For other companies producing beef and lamb they could continue producing retail packs of meat but without Co2 used in the vacuum packing process, up to 5 days shelf life would be lost. Given the current food chain disruption caused by a lack of HGV drivers, this could pose an additional problem for retailers.
Nick Allen, CEO of the British Meat Processors Association said: “This crisis highlights the fact that the British food supply chain is at the mercy of a small number of major fertiliser producers (four or five companies) spread across northern Europe. We rely on a by-product from their production process to keep Britain’s food chain moving.”
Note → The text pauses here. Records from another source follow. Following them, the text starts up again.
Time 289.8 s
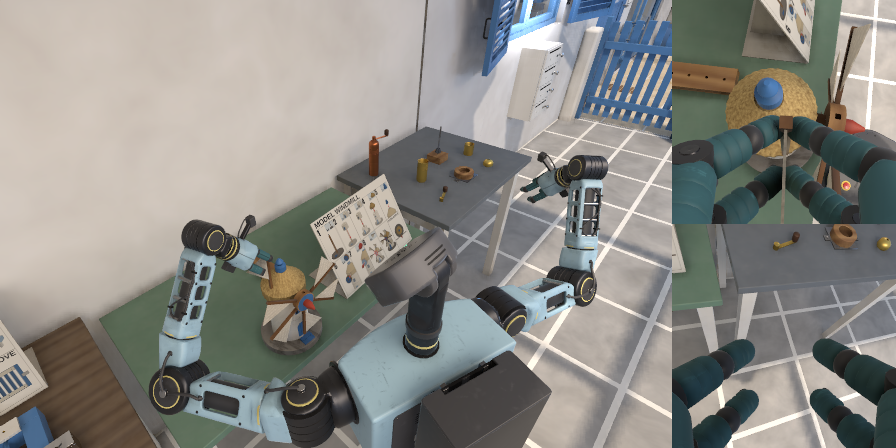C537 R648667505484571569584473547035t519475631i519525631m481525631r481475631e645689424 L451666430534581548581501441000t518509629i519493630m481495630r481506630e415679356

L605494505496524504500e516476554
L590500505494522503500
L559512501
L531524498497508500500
To tackle the current crisis BMPA is lobbying the Secretary of State for Business, Energy and Industrial Strategy for Government support to help prop up UK Co2 production short-term. BMPA also wants Government to take a firmer stance with the UK Co2 producers. Nick Allen said: “This time, we’ve had zero warning of the planned closure of the fertilizer plants in Ince and Stockton-on-Tees and, as a result, it’s plunged the industry into chaos. We urgently need the Secretary of State for Business to convene the big Co2 manufacturers to demand that they coordinate to minimise disruption, and provide information to Britain’s businesses so contingency plans can be made.”
A worrying fact is that the Co2 market is very opaque. Supplies are moved around between countries and companies to the extent that British meat producers do not know exactly how much European Co2 the British food industry relies on or how much is in the system at any one time. Worryingly, multiple plants in Europe, where the British meat industry would have turned to for emergency supplies, are also to be closed.